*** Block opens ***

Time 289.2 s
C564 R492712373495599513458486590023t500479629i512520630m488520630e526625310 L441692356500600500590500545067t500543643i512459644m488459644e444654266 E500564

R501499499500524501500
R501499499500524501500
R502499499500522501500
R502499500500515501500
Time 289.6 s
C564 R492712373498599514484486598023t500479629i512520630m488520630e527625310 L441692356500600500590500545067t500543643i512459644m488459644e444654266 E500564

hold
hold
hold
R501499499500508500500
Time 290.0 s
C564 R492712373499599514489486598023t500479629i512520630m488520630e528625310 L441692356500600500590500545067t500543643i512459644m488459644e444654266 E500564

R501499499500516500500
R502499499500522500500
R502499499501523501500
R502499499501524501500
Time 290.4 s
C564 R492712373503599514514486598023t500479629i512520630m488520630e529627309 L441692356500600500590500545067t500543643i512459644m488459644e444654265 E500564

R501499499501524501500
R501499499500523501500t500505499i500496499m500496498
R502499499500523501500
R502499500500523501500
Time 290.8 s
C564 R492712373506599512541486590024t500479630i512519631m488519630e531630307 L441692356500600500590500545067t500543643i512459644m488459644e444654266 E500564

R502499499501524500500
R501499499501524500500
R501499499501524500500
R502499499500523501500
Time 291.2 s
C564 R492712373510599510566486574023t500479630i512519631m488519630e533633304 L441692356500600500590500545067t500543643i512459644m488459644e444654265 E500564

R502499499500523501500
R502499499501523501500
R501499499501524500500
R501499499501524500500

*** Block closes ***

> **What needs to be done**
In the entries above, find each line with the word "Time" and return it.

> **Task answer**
Time 289.2 s
Time 289.6 s
Time 290.0 s
Time 290.4 s
Time 290.8 s
Time 291.2 s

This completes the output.